With the winter sport seasons back, there is no doubt there will be a few sore bodies as the players adjust to the harsh reality of playing sport on a freezing cold Ballarat winters’ day. However, there will be some players who have something more significant than a few bruises, whether that be a rolled ankle, corky, muscle strain or other injury.

If you have injured yourself, how should you manage it? Well, if you’ve heard of the acronym R.I.C.E. there is another acronym more commonly used for acute management of musculoskeletal injuries- POLICE.
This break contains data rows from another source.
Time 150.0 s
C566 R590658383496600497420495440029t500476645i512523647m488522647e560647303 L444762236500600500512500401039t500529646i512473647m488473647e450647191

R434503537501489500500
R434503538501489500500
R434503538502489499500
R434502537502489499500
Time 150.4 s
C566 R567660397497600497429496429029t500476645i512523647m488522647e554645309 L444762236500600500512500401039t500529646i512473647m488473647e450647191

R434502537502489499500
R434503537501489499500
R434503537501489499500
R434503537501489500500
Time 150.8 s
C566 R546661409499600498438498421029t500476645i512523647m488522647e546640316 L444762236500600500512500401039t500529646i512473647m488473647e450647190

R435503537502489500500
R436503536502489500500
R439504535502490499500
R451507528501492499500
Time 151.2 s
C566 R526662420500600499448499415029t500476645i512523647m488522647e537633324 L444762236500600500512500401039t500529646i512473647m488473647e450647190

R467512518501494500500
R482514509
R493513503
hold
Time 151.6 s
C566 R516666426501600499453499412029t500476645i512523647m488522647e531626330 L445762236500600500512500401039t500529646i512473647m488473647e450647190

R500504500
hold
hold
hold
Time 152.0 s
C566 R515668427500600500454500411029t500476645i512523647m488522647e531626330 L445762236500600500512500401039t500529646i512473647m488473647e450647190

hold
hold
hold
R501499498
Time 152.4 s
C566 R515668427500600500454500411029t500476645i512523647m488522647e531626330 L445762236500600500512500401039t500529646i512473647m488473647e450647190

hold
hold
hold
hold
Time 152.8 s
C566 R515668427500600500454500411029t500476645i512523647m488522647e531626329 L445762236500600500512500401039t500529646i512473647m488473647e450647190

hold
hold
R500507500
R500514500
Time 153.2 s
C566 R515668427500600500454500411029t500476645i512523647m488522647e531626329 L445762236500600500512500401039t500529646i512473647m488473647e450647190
  • P- Protect: It is best to rest the injured area for a short period of time which may involve using crutches, a moon boot, or a sling. Depending on the injury you may be able to start with gentle movements that are relatively pain free.
  • O L- Optimal Loading: requires completing the right amount of movement to stimulate healing and the removal of fluid. This is usually based on comfort and will be directed by your health care professional.
  • I- Ice: for the first 48hrs ice for 20minutes regularly to help with pain and reduce bleeding and swelling. Icing after this time may still be required depending on the injury and advice from your health care professional.
  • C- Compression: apply compression to the injury to reduce swelling and minimize bleeding. You could use tubigrip, a bandage or compression socks to do this.
  • E- Elevation: elevate the injured area for example lying down with your foot on a pillow.

It is always best to get your injury reviewed by a medical professional as early as possible and complete a thorough rehabilitation and return to play program. This is important to ensure you don’t reinjure the same area but also reduce the risk of injuring other areas.